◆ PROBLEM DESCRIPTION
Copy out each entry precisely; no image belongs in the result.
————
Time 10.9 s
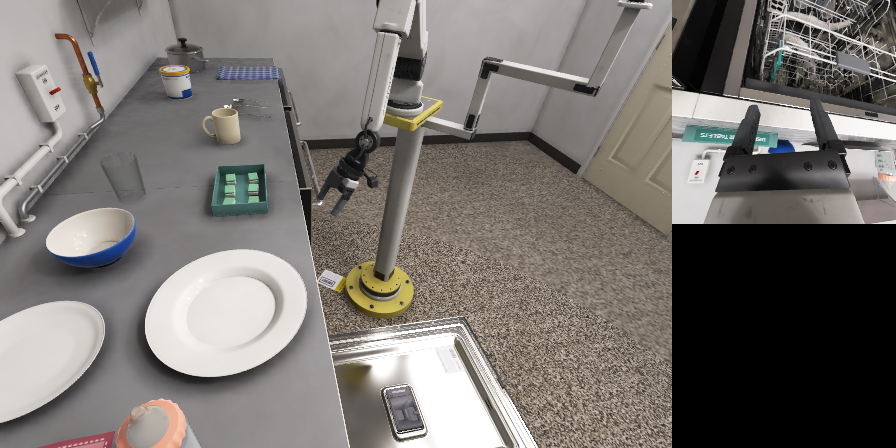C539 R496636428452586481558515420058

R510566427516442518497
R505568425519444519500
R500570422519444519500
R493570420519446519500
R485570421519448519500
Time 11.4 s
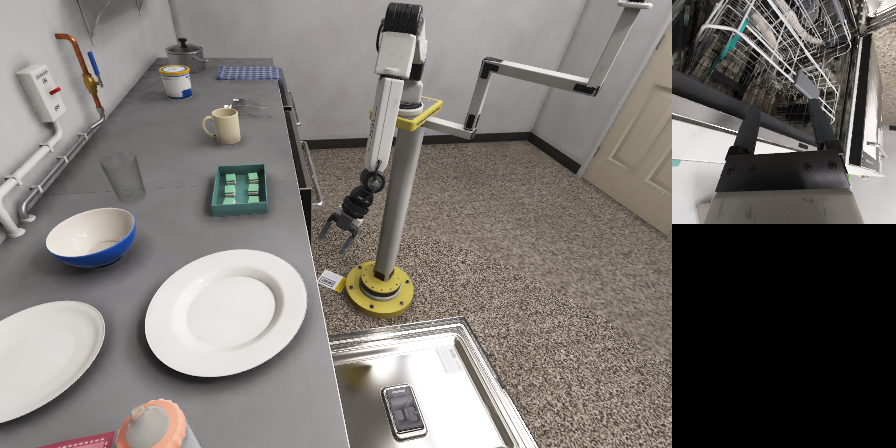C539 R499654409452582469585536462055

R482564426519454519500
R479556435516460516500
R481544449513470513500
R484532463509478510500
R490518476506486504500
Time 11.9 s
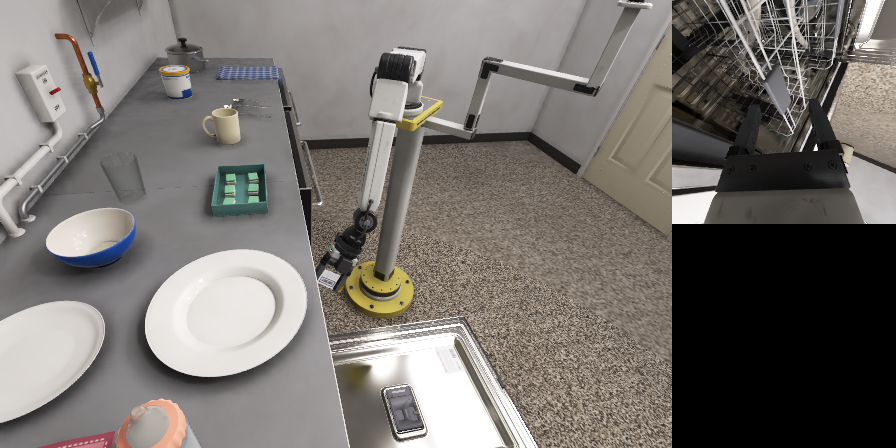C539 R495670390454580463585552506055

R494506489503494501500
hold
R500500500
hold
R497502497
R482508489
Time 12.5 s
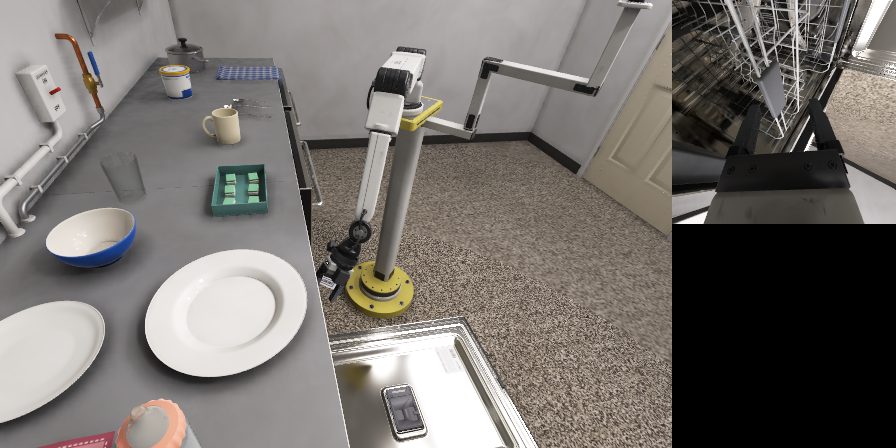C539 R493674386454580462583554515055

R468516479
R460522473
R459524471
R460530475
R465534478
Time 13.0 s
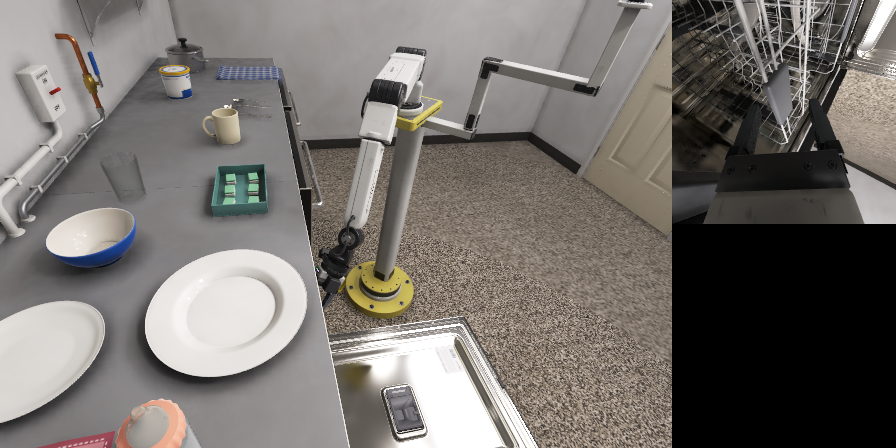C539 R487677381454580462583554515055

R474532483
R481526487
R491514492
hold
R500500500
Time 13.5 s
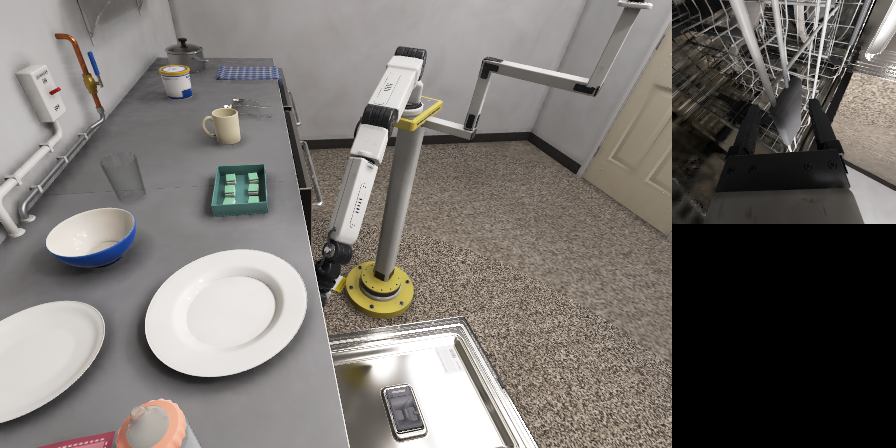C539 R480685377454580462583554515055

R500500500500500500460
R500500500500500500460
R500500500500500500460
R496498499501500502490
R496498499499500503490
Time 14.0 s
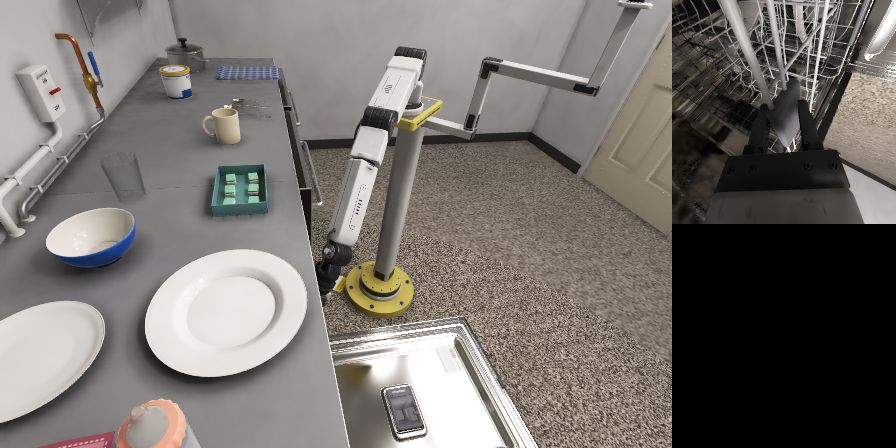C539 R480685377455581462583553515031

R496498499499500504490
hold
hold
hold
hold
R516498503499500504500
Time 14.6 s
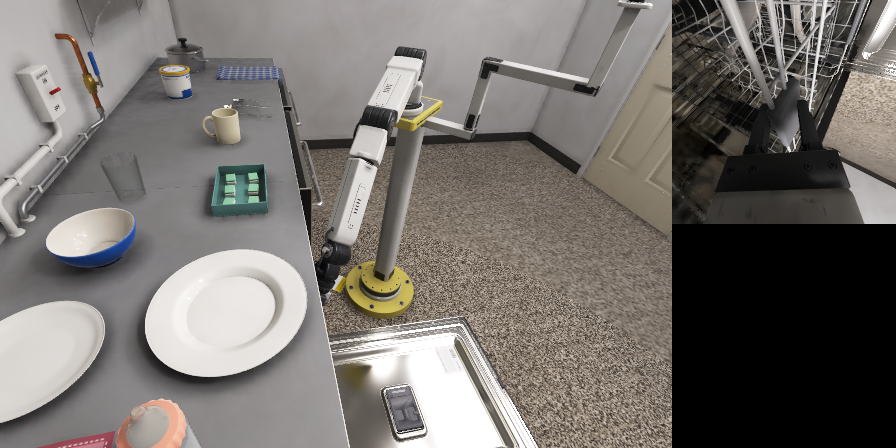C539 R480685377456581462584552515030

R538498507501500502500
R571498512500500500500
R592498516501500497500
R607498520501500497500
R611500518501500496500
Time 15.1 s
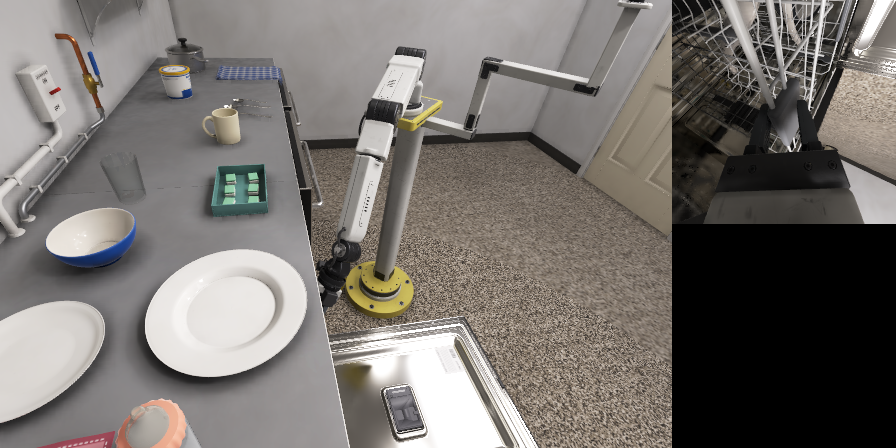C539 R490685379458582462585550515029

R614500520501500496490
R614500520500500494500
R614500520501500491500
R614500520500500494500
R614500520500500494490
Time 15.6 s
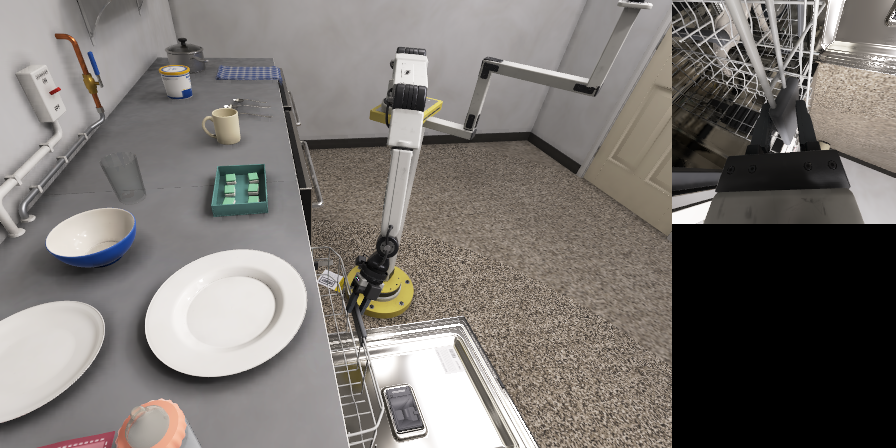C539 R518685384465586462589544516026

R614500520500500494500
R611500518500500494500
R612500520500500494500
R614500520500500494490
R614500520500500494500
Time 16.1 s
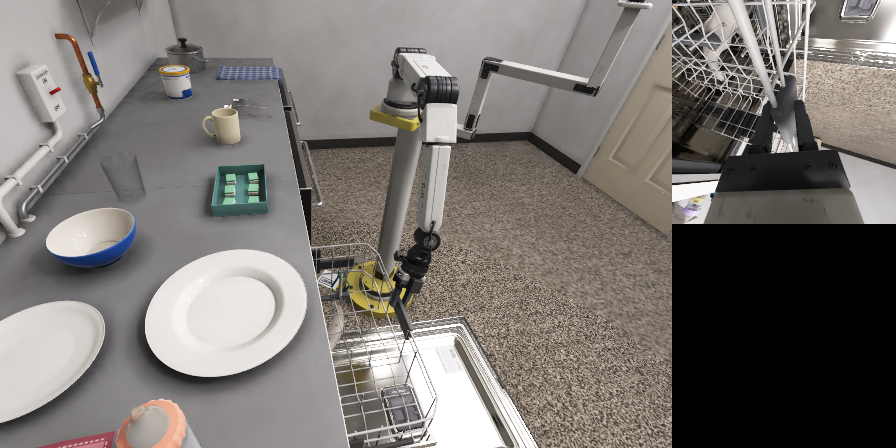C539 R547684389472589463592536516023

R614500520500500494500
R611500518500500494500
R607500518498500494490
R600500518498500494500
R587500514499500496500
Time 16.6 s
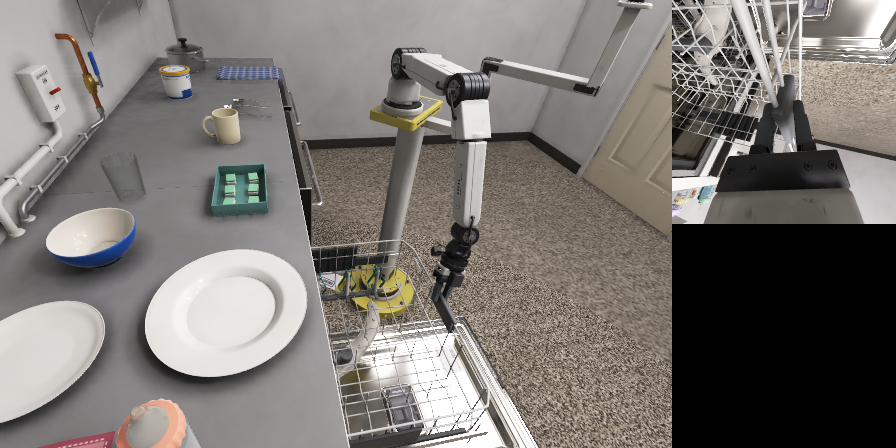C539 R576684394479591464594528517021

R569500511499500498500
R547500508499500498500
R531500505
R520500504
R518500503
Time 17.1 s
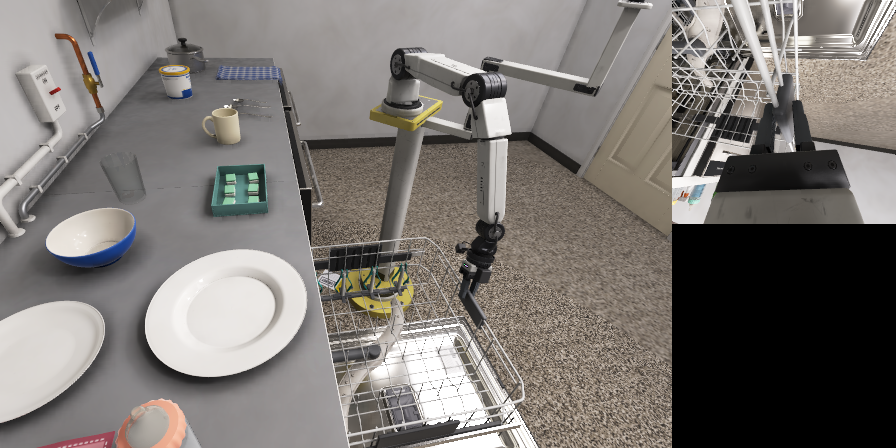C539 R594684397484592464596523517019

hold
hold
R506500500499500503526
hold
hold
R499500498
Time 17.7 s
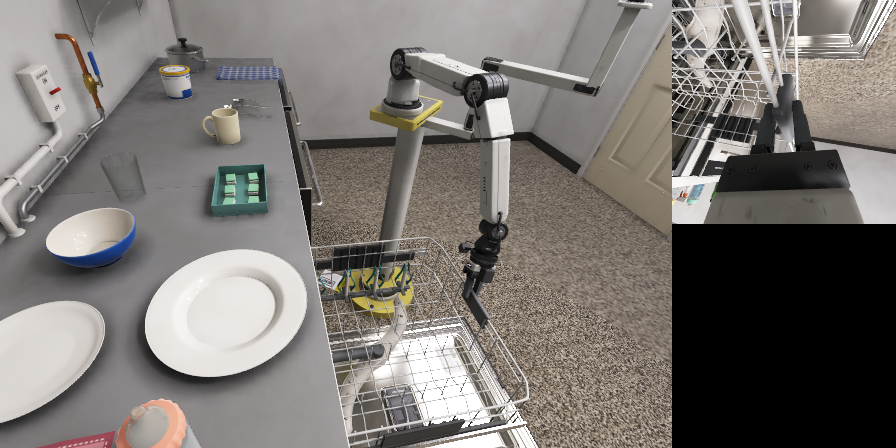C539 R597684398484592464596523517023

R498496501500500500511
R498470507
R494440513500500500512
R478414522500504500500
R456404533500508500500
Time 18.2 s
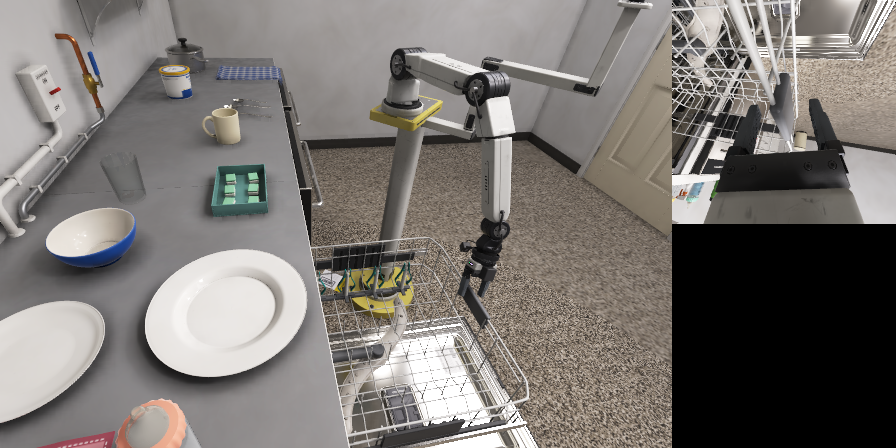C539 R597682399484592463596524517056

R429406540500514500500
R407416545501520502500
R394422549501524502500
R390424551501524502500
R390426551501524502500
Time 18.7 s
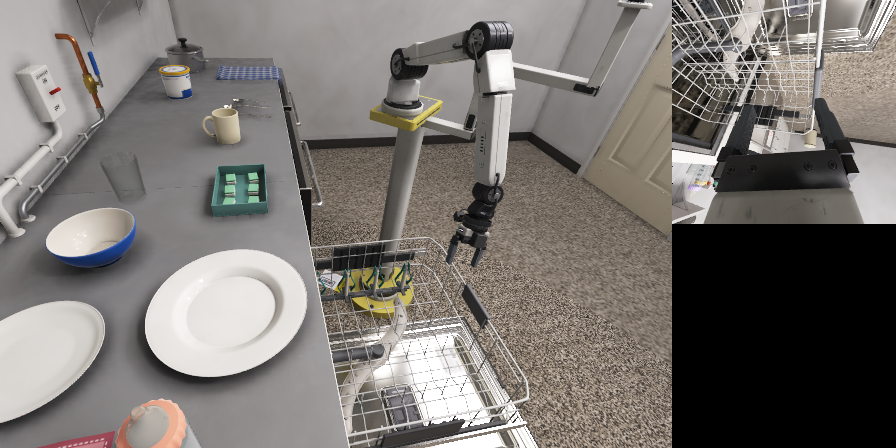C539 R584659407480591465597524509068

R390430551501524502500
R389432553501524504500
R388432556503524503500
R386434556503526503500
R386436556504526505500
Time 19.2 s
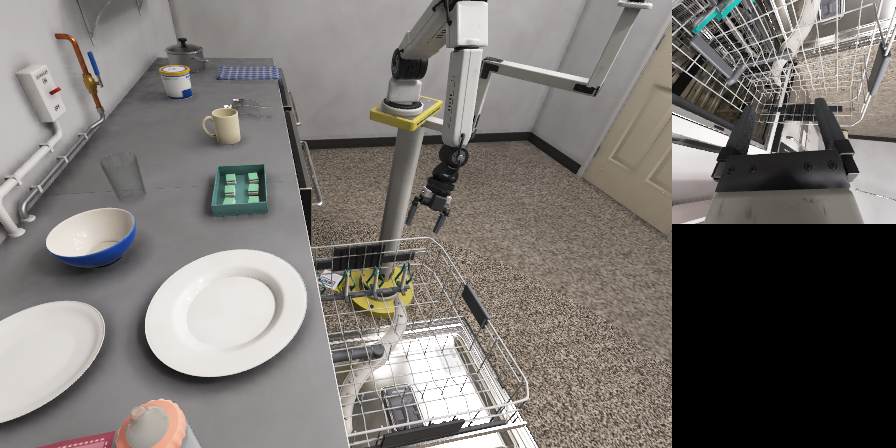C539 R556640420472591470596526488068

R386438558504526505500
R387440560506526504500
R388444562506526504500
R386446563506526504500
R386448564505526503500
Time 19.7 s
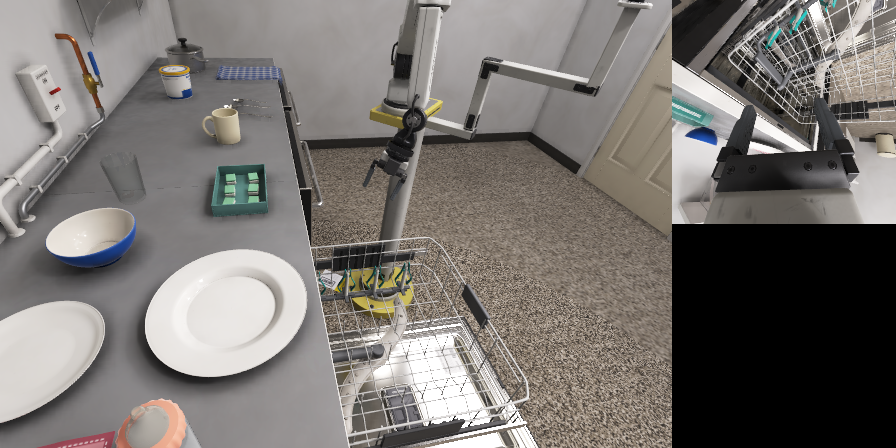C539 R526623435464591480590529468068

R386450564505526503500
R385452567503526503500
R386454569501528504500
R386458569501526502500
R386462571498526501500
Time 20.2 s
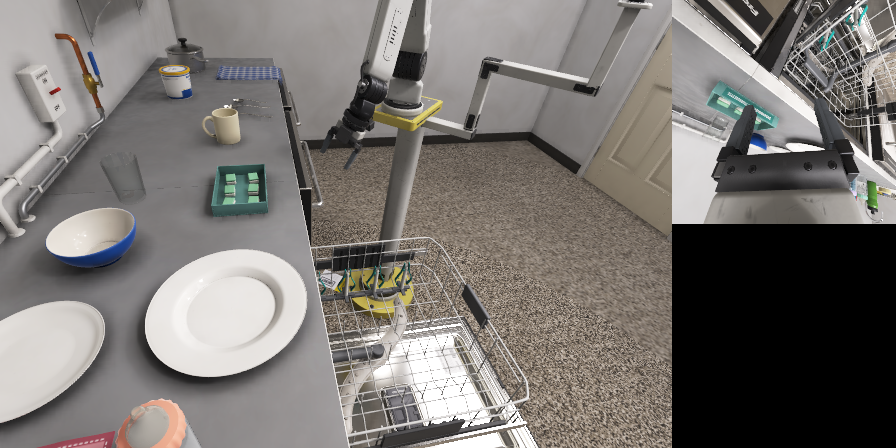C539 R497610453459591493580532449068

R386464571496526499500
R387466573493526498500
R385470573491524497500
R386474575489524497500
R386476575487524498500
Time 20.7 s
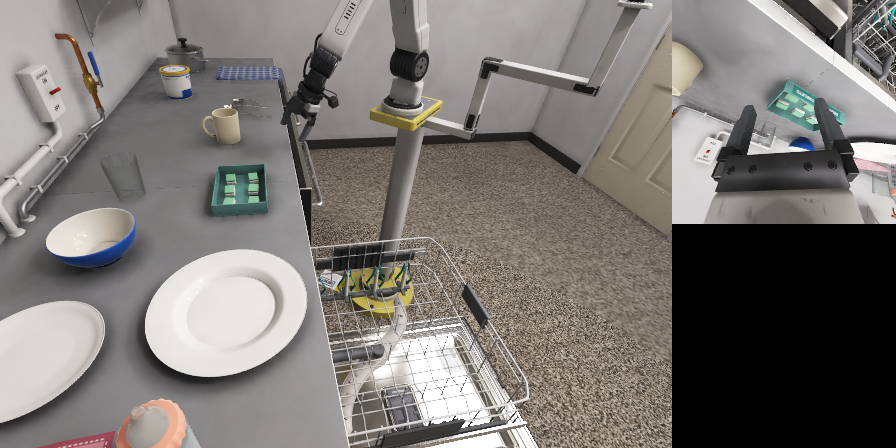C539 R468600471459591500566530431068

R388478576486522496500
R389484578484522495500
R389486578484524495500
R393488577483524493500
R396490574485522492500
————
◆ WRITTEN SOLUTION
Time 10.9 s
C539 R496636428452586481558515420058

R510566427516442518497
R505568425519444519500
R500570422519444519500
R493570420519446519500
R485570421519448519500
Time 11.4 s
C539 R499654409452582469585536462055

R482564426519454519500
R479556435516460516500
R481544449513470513500
R484532463509478510500
R490518476506486504500
Time 11.9 s
C539 R495670390454580463585552506055

R494506489503494501500
hold
R500500500
hold
R497502497
R482508489
Time 12.5 s
C539 R493674386454580462583554515055

R468516479
R460522473
R459524471
R460530475
R465534478
Time 13.0 s
C539 R487677381454580462583554515055

R474532483
R481526487
R491514492
hold
R500500500
Time 13.5 s
C539 R480685377454580462583554515055

R500500500500500500460
R500500500500500500460
R500500500500500500460
R496498499501500502490
R496498499499500503490
Time 14.0 s
C539 R480685377455581462583553515031

R496498499499500504490
hold
hold
hold
hold
R516498503499500504500
Time 14.6 s
C539 R480685377456581462584552515030

R538498507501500502500
R571498512500500500500
R592498516501500497500
R607498520501500497500
R611500518501500496500
Time 15.1 s
C539 R490685379458582462585550515029

R614500520501500496490
R614500520500500494500
R614500520501500491500
R614500520500500494500
R614500520500500494490
Time 15.6 s
C539 R518685384465586462589544516026

R614500520500500494500
R611500518500500494500
R612500520500500494500
R614500520500500494490
R614500520500500494500
Time 16.1 s
C539 R547684389472589463592536516023

R614500520500500494500
R611500518500500494500
R607500518498500494490
R600500518498500494500
R587500514499500496500
Time 16.6 s
C539 R576684394479591464594528517021

R569500511499500498500
R547500508499500498500
R531500505
R520500504
R518500503
Time 17.1 s
C539 R594684397484592464596523517019

hold
hold
R506500500499500503526
hold
hold
R499500498
Time 17.7 s
C539 R597684398484592464596523517023

R498496501500500500511
R498470507
R494440513500500500512
R478414522500504500500
R456404533500508500500
Time 18.2 s
C539 R597682399484592463596524517056

R429406540500514500500
R407416545501520502500
R394422549501524502500
R390424551501524502500
R390426551501524502500
Time 18.7 s
C539 R584659407480591465597524509068

R390430551501524502500
R389432553501524504500
R388432556503524503500
R386434556503526503500
R386436556504526505500
Time 19.2 s
C539 R556640420472591470596526488068

R386438558504526505500
R387440560506526504500
R388444562506526504500
R386446563506526504500
R386448564505526503500
Time 19.7 s
C539 R526623435464591480590529468068

R386450564505526503500
R385452567503526503500
R386454569501528504500
R386458569501526502500
R386462571498526501500
Time 20.2 s
C539 R497610453459591493580532449068

R386464571496526499500
R387466573493526498500
R385470573491524497500
R386474575489524497500
R386476575487524498500
Time 20.7 s
C539 R468600471459591500566530431068

R388478576486522496500
R389484578484522495500
R389486578484524495500
R393488577483524493500
R396490574485522492500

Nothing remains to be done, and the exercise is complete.